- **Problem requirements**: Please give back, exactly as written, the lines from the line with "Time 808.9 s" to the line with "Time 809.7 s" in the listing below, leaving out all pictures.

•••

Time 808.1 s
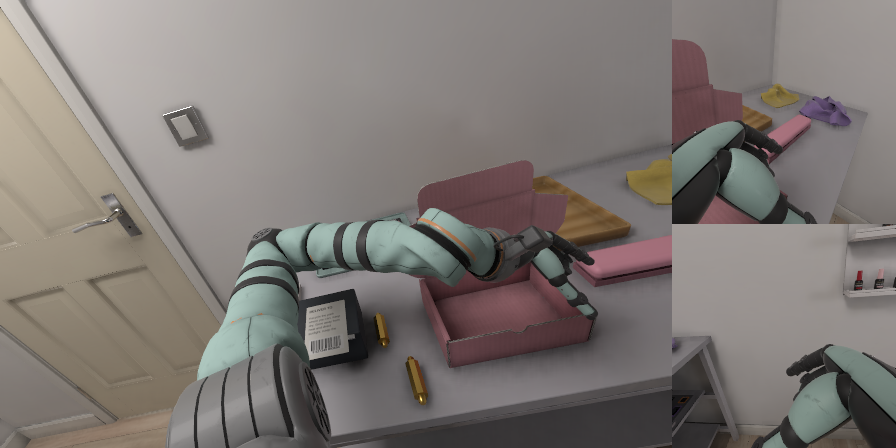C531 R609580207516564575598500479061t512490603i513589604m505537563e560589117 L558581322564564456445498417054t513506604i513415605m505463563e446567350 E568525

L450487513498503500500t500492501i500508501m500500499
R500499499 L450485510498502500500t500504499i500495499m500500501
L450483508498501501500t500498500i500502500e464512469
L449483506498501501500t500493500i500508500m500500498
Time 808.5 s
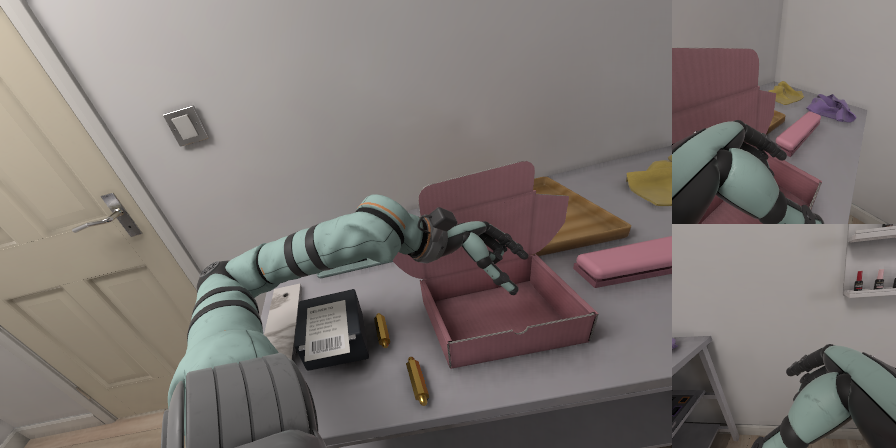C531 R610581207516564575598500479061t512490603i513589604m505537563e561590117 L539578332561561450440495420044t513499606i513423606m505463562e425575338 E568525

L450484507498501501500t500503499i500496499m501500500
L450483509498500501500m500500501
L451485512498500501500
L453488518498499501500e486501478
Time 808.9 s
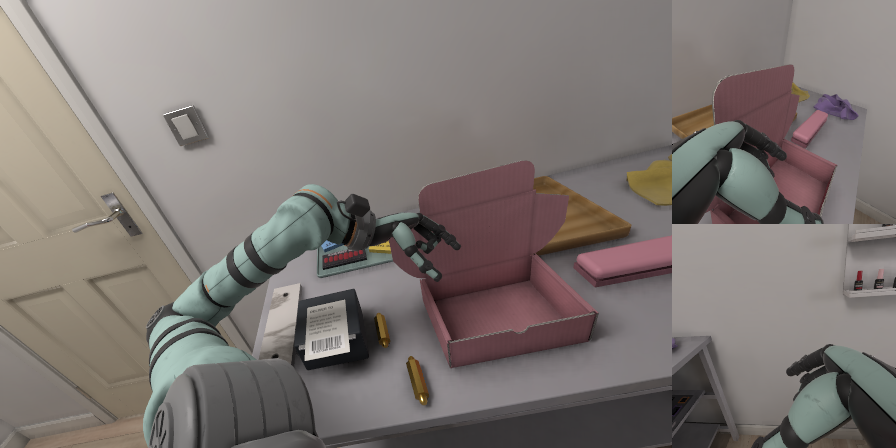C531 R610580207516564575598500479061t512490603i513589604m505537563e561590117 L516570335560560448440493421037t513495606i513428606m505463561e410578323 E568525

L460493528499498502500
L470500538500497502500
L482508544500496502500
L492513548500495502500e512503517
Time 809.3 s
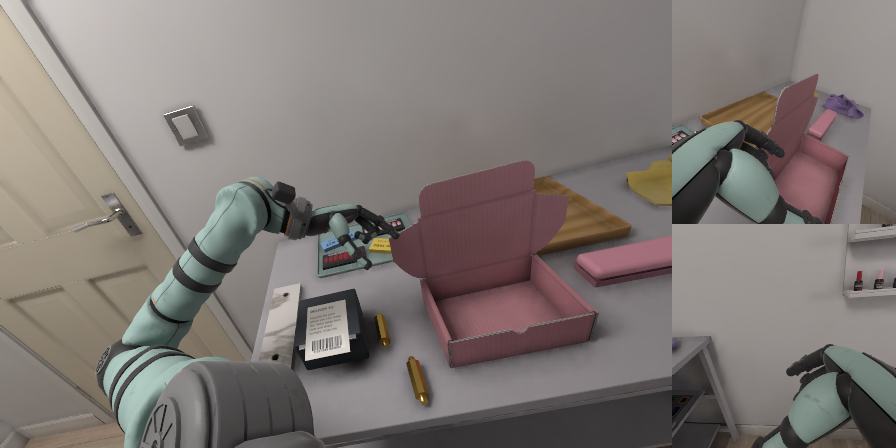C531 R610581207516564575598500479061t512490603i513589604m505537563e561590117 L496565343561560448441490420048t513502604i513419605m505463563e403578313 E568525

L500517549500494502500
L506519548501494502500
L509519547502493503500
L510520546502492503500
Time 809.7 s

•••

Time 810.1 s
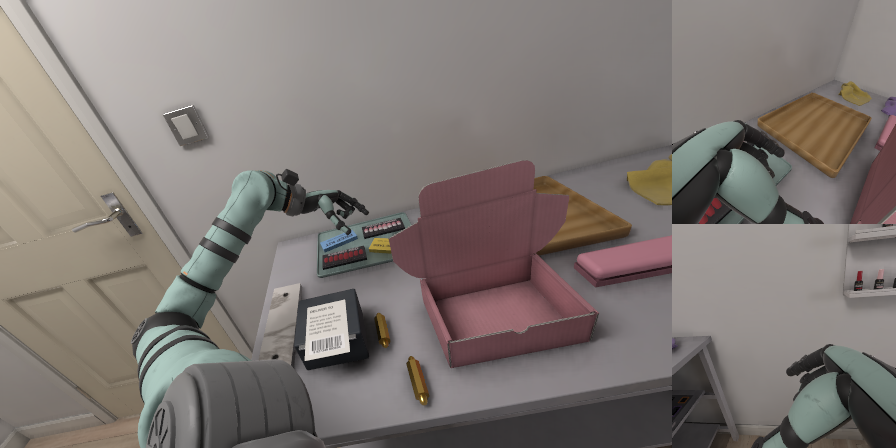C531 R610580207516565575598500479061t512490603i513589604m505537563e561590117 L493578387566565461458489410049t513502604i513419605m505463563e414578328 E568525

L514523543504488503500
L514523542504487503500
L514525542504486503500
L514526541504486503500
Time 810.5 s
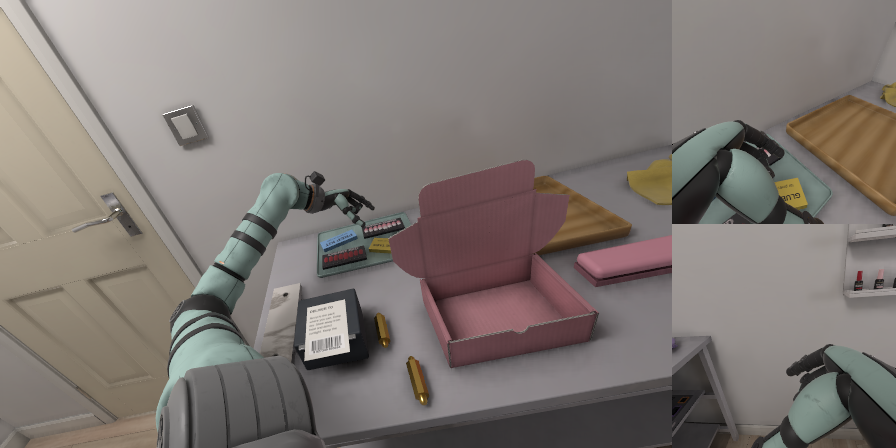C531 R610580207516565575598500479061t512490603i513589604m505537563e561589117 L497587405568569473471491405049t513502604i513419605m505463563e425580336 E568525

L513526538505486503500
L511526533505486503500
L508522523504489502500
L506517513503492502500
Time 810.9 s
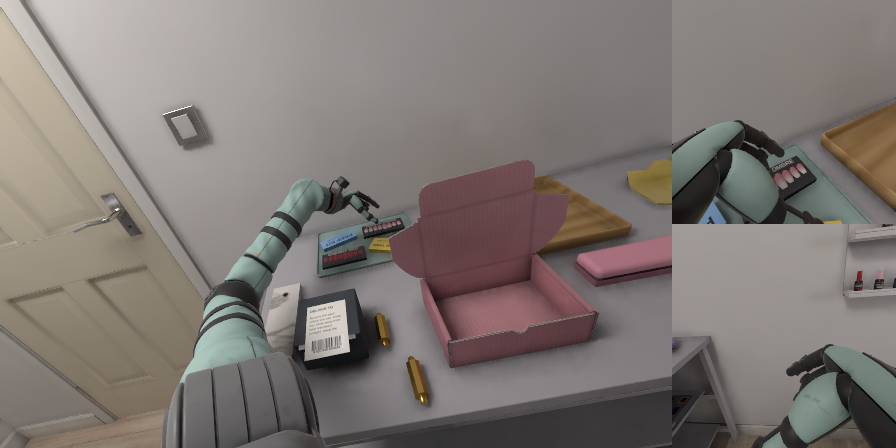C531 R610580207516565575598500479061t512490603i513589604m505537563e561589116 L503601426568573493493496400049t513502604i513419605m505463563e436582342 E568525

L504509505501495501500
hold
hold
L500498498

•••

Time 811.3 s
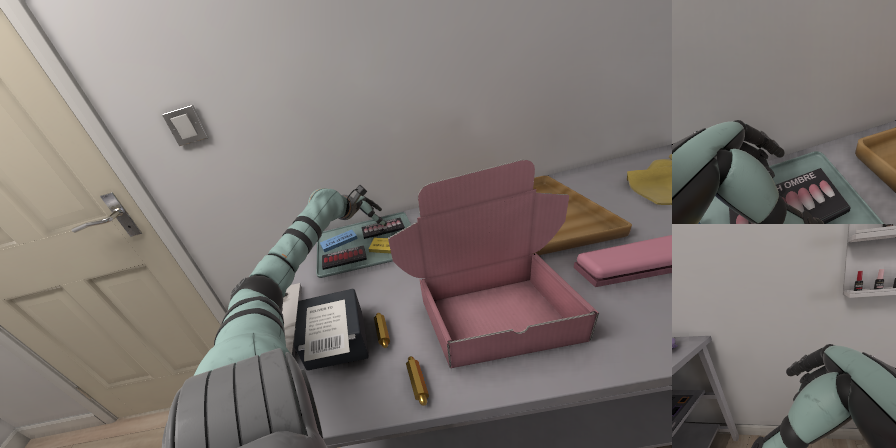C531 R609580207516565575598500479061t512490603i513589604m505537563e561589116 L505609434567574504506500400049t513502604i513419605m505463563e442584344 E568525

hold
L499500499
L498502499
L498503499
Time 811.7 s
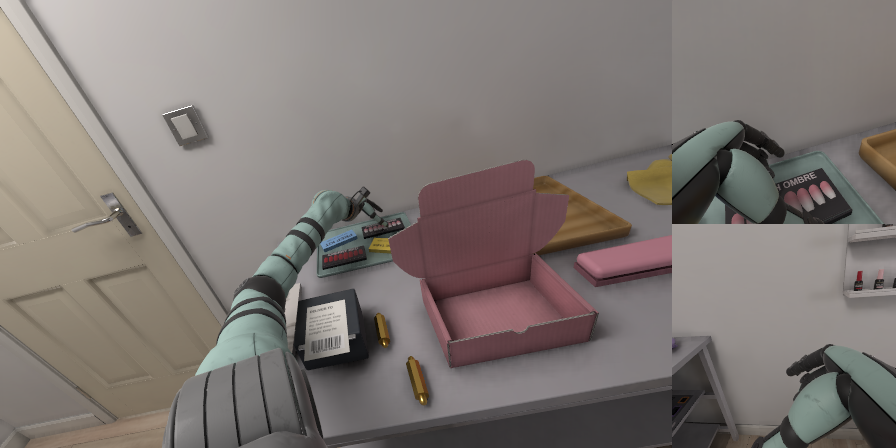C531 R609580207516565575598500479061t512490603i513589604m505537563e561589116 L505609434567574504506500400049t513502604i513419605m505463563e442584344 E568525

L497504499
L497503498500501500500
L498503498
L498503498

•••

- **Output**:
Time 808.9 s
C531 R610580207516564575598500479061t512490603i513589604m505537563e561590117 L516570335560560448440493421037t513495606i513428606m505463561e410578323 E568525

L460493528499498502500
L470500538500497502500
L482508544500496502500
L492513548500495502500e512503517
Time 809.3 s
C531 R610581207516564575598500479061t512490603i513589604m505537563e561590117 L496565343561560448441490420048t513502604i513419605m505463563e403578313 E568525

L500517549500494502500
L506519548501494502500
L509519547502493503500
L510520546502492503500
Time 809.7 s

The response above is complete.